Мой ревнивый муж - стр. 23
— Какие «такие вещи»?
— Ну… — она замялась. — Второе прости за два дня. Я аж спросонья глазам не поверила. Слушай, ты ничего там не натворил?
— Не-е-ет, — протянул он, с самым невозмутимым видом оглядывая весь тот беспредел, что творился в гостиной на первом этаже. — С чего бы я что-то творил, Поль.
— Хорошо… Макс, ты серьезно писал про любовь?
— Конечно. — Он даже кивнул, хотя она его кивка, понятное дело, не видела.
— Я тоже тебя люблю! Очень… — вдруг сказала она.
И на душе Максима мгновенно потеплело. В груди разлилась волна дикого, концентрированного удовольствия, как всегда бывало, когда Полина говорила ему о чувствах.
Он так разомлел, что даже пропустил то, что она сказала дальше. Уловил лишь последние ее фразы:
— Так, как раньше, нельзя. Нам надо серьезно поговорить, как-то поменять отношения, сгладить углы…

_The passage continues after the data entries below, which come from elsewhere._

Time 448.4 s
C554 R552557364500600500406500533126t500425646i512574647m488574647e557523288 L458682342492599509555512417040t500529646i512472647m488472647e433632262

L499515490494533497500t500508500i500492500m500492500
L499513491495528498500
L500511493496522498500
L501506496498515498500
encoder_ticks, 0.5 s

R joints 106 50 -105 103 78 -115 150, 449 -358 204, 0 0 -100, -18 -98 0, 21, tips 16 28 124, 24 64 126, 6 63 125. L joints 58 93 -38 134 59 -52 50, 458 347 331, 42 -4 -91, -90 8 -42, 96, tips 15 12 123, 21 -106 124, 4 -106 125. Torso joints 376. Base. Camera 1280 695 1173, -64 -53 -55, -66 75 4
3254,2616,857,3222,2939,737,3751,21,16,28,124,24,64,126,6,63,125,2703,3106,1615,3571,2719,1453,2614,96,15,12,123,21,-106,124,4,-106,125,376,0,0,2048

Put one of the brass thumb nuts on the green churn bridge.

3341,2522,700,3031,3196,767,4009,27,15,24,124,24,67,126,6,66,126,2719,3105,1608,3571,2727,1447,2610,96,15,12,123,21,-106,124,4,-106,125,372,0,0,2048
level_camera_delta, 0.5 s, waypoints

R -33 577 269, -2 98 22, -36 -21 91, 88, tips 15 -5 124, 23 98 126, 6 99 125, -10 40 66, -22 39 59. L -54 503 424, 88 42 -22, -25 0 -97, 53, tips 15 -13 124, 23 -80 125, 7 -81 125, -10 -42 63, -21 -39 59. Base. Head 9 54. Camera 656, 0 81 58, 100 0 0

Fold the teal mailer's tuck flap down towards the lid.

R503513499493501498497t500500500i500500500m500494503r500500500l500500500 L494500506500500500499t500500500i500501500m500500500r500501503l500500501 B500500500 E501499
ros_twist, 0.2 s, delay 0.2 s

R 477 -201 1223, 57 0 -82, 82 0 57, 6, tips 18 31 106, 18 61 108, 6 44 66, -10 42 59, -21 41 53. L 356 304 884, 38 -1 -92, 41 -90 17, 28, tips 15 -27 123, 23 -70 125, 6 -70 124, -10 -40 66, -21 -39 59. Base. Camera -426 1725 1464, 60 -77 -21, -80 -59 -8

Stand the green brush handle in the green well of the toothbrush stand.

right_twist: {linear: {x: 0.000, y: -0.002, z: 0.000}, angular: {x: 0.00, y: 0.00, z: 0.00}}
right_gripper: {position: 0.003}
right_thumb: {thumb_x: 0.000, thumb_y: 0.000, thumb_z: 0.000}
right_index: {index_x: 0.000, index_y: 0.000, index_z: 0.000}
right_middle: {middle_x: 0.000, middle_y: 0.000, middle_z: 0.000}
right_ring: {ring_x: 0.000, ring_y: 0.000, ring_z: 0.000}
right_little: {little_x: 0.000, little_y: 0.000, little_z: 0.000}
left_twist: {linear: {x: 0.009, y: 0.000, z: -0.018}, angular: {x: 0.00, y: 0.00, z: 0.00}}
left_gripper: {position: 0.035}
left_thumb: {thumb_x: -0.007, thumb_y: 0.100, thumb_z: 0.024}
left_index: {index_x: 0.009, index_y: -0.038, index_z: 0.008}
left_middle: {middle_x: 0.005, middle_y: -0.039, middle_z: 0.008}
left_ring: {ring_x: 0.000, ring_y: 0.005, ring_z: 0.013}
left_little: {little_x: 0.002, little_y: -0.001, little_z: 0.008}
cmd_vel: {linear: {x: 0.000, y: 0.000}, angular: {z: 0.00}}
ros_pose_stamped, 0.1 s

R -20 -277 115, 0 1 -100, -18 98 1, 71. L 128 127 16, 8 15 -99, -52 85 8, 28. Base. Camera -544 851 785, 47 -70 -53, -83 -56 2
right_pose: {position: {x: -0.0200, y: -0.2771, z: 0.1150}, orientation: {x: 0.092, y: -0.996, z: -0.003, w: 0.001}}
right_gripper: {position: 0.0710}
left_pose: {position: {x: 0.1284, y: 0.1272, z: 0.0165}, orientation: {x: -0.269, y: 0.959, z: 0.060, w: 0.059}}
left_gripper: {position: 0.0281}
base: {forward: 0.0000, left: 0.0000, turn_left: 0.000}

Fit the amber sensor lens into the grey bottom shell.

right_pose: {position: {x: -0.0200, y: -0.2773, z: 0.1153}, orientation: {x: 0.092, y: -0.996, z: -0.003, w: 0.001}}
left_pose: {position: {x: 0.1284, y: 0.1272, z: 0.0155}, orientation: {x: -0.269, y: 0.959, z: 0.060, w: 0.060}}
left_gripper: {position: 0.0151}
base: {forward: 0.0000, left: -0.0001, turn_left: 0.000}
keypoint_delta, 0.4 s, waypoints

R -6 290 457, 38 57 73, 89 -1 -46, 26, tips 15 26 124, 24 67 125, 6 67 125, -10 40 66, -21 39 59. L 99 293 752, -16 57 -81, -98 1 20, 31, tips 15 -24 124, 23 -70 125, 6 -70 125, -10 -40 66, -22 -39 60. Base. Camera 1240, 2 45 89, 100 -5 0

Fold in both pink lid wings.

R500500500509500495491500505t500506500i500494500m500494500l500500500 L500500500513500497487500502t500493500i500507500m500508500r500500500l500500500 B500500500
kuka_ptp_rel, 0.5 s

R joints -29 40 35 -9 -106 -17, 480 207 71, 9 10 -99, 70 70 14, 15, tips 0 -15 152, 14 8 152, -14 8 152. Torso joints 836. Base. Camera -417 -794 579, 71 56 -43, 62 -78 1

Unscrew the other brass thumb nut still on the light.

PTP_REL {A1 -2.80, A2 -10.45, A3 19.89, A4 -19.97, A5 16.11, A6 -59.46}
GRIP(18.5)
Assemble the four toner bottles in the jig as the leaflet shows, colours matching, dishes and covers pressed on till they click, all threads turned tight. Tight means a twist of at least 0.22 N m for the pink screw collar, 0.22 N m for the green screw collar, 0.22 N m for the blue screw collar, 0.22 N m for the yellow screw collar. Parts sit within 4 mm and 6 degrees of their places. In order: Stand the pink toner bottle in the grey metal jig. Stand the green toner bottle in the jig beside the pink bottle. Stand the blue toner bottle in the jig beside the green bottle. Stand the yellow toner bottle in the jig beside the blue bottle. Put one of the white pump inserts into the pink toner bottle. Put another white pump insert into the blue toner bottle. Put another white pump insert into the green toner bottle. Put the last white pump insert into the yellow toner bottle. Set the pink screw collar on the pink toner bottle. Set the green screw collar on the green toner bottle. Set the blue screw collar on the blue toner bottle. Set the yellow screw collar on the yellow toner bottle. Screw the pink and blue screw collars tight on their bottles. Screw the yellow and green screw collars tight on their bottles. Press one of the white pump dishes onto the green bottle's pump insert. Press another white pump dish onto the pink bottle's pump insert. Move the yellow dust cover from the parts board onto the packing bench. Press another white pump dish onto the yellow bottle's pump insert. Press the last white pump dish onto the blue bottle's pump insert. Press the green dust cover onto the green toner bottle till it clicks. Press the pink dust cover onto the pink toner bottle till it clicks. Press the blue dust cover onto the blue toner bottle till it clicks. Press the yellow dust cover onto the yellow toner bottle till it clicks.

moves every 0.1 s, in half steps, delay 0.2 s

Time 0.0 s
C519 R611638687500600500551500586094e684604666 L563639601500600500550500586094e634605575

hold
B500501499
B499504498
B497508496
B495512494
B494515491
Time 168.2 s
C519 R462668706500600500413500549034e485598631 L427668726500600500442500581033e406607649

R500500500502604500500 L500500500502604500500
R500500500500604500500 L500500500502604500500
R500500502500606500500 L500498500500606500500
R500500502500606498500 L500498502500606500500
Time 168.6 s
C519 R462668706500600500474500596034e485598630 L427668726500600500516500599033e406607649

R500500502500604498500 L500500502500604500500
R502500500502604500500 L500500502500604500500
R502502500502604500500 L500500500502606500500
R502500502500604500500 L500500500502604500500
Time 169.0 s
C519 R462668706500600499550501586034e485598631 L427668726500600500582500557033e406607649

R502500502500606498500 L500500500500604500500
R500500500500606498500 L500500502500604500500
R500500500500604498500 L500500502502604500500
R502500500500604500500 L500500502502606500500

— Поменяем, сгладим, — тут же пообещал он. — Ни о чем не переживай, поспи еще немного, малышка. Тебе надо набраться сил. Вечером тебя заберу, и сразу начнем все сглаживать.
— Целую тебя, — ответила она.
В телефонной трубке послышался чмок.
— И я тебя, — сказал Максим.
На этом Полина положила трубку.
Максим еще немного постоял, поглазел на жуткий бардак, который сам же и устроил.
Он не знал как, но ему необходимо все привести в божеский вид к моменту, когда Полина вернется.
Единственным нетронутым островком в гостиной остался диван и кресло рядом. Максим подошел к креслу, где Полина так любила сидеть с книжкой, погладил ее подушку. Маленькая — тридцать на сорок, но ее самая-самая любимая. Набитая лебяжьим пухом, подаренная ее бабушкой. Наволочку для этой подушки жена сшила сама, даже вышила на бежевом шелке гладью букет сирени.
Пожалуй, это была единственная подушка в доме, с которой он не снял наволочку, не проверил. Все потому, что именно ее жена запретила трогать.
«Потому что ты — свин!» — объявила она ему когда-то.
А он всего-то пролил на нее томатный сок, пока смотрел футбол в гостиной.
Максим не собирался проверять эту подушку. Просто взял в руки, прижал к груди, как будто это Полина.
Внутри что-то зашелестело.
Нехарактерный звук для подушки, набитой лебяжьим пухом.
«Хочешь что-то спрятать — оставь это на виду», — вспомнил он главное правило, какому его учили при обысках.
Дольше не думая, Максим рванул молнию на наволочке, стащил ее и вскоре обнаружил, что в ткани, из которой сшита подушка, есть отверстие. Внутри кроме пуха определенно было что-то еще.
Засунул руку, достал.
Один листок, второй, третий… Десятый!
Всего их набралось двадцать семь.
Двадцать семь листков, вырезанных из тетради в клетку. Каждый лист — отдельное письмо.
«Здравствуй, мой Великан!
Надсмотрщик спит, а я пишу тебе, потому что очень скучаю.
Очень хочу опять к тебе сбежать, ты ждешь?»
Максим прочитал первое и позеленел.
Кто надсмотрщик — это ясно. А вот кто Великан?
— Стоп, это писала не Полина! — попытался он себя уверить.
Почерк похож, да. Но это не может быть ее рука, ведь она любит своего мужа. Любит же?
Максим помчался на кухню.
Среди вороха скинутых с полочек вещей нашел тетрадь, куда Полина записывала особенно понравившиеся рецепты из интернета. Стал сравнивать почерк.
Та же «д», витиеватая «б», аккуратные «о» и «а», тот же наклон, размер букв. Почерк у Полины был совершенно особенный, каллиграфический.